Tux is right...yeild rates are one of the most guarded statistics in the industry. If you wanted to work with "real" numbers, companies **may** release yeild rates for old processors (like the orginal pentium or maybe the PII era, certainly not the PIII era or later). Even then, there are so many factors that make estimating current yeilds by comparing it to old data next to impossible and very inaccurate - process size, process maturity, complexity of the die, die size, etc all have changed since the PII days.

Side note: does anyone know why companies guard yeild rates so closely? I can't see a real reason that would give the competition an advantage. The number of processors shipped is public knowledge.
 
yield rates are actually secondary in my quest here, what im really looking for are statistical models which represent yeilds are a function of die size. For example, one place i looked modled defects with a poison random variable, but another said that the assumption made by the poison random variable (that the defects are evenly distributed) is a worst case scenario, and it postulated another distribution. Basically, I'm more interested in the theoretical equations for estimating yields based on defect density than i am of the actual numbers. The numbers themselves would be great, but as ya'll have said, they are very closely guarded.
 
Originally posted by: byosys
Side note: does anyone know why companies guard yeild rates so closely? I can't see a real reason that would give the competition an advantage. The number of processors shipped is public knowledge.

My guess would be that it allows them insight into the near term availability of the product and an idea of the costs of production. Off the bat I can think of Nvidia and ATI as being good examples as the yield rates for their highest ueber end cards are very low and often after a short burst of cards to the market it can take weeks before another shipment is ready.
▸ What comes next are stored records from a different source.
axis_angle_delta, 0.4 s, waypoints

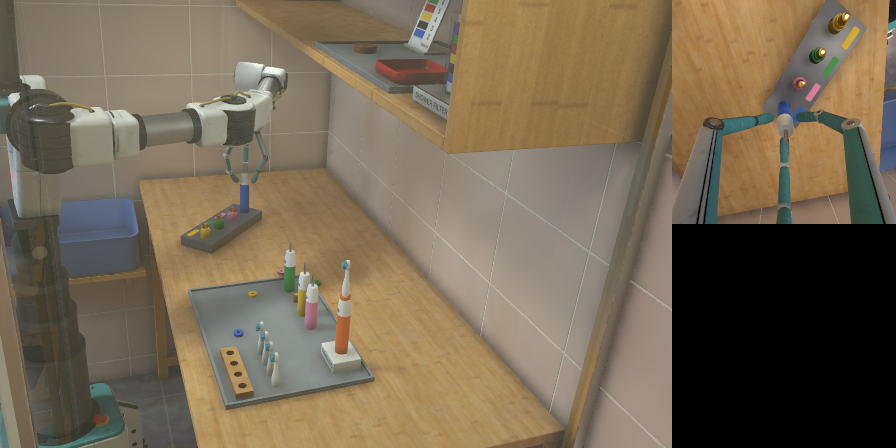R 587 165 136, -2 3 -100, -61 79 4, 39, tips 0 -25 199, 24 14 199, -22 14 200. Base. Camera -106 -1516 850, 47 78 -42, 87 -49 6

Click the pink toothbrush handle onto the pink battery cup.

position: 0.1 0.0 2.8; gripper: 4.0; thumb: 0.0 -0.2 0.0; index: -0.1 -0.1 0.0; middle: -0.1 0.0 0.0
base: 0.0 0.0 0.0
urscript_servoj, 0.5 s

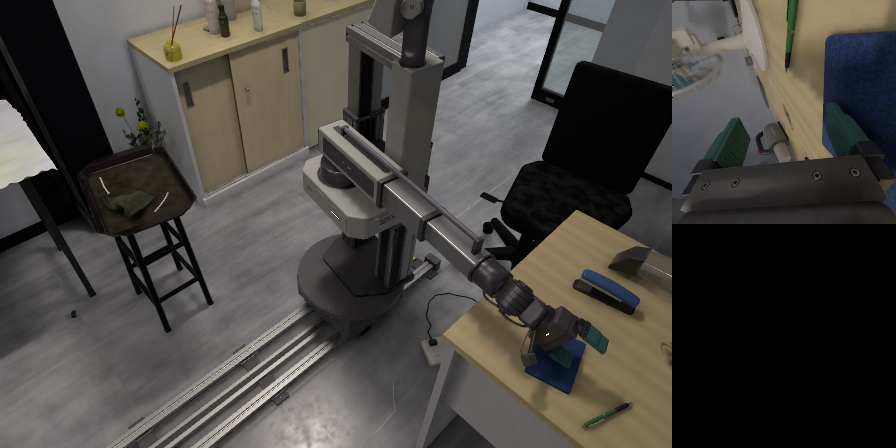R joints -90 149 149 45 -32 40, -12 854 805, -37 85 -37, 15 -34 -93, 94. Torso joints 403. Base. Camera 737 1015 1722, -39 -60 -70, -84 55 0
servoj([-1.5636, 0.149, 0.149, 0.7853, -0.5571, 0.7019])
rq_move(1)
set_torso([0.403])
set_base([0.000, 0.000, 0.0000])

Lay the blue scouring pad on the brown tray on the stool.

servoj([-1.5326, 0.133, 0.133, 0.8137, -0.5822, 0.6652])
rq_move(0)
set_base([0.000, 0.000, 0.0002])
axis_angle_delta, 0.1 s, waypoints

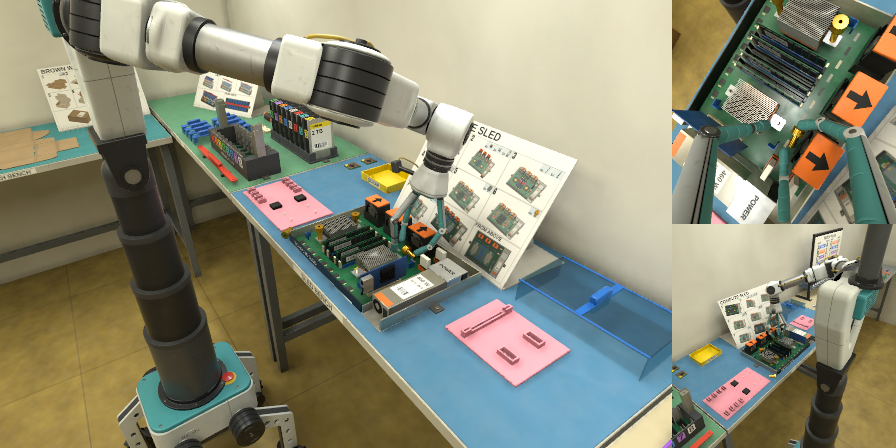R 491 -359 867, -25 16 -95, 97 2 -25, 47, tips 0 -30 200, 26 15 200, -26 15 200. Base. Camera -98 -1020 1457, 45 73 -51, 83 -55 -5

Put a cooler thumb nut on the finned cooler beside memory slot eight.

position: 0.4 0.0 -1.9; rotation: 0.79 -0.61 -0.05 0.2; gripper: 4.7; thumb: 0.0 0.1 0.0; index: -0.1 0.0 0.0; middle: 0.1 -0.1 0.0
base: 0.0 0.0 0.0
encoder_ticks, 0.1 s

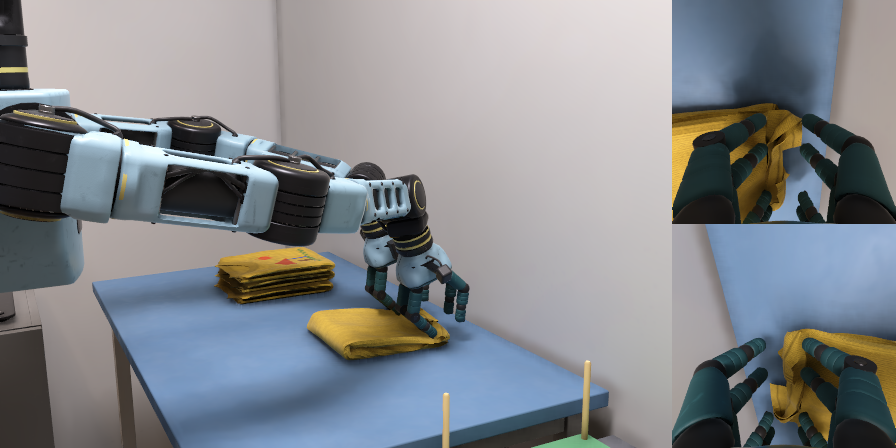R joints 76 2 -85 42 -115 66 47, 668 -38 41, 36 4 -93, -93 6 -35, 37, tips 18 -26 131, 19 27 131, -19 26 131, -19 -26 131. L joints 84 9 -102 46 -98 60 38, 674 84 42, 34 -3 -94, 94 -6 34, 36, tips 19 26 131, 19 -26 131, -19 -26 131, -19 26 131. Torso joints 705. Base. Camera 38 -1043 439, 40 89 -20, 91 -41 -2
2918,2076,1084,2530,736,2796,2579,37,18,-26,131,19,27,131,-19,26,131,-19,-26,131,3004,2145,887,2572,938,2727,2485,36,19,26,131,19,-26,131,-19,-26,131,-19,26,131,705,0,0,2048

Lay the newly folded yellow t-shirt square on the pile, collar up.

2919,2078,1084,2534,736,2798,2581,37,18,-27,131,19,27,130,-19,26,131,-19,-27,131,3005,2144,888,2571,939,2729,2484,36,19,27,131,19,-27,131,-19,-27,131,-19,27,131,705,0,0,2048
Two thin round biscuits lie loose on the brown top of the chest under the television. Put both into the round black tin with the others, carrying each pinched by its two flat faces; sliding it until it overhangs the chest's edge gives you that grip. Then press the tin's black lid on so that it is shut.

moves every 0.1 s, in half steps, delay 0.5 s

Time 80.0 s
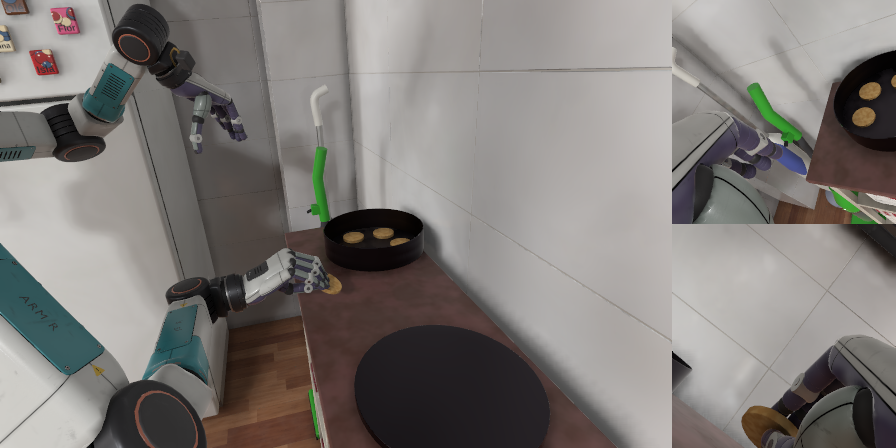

That would allow your competition to plan their shipments to take advantage of droughts in their competitor's supplies. And if your yields are down, the costs of production are higher. So if a competitor knows that your margin is probably lower than theirs, they can cut their prices to slim up your profit margins. I have noticed that hardware companies are generally very concerned with overhead in comparison to software companies (damn Microsoft and their free drinks and food).

UIUC has a fab lab in the basement of my building. There is a laboratory class for undergrads where you get to fab simple IC's. I'm sure they would have data of yield rates (but given that it's students who are doing the fabwork it's going to be extremely low). Just anecdotally, I hear that the yield rate with the undergrads is like 50%.
 
I think that Poisson distribution models are the most common for forecasting yields in new/proposed processes. Once a process matures, the company can start to modify the distribution model based on collected data.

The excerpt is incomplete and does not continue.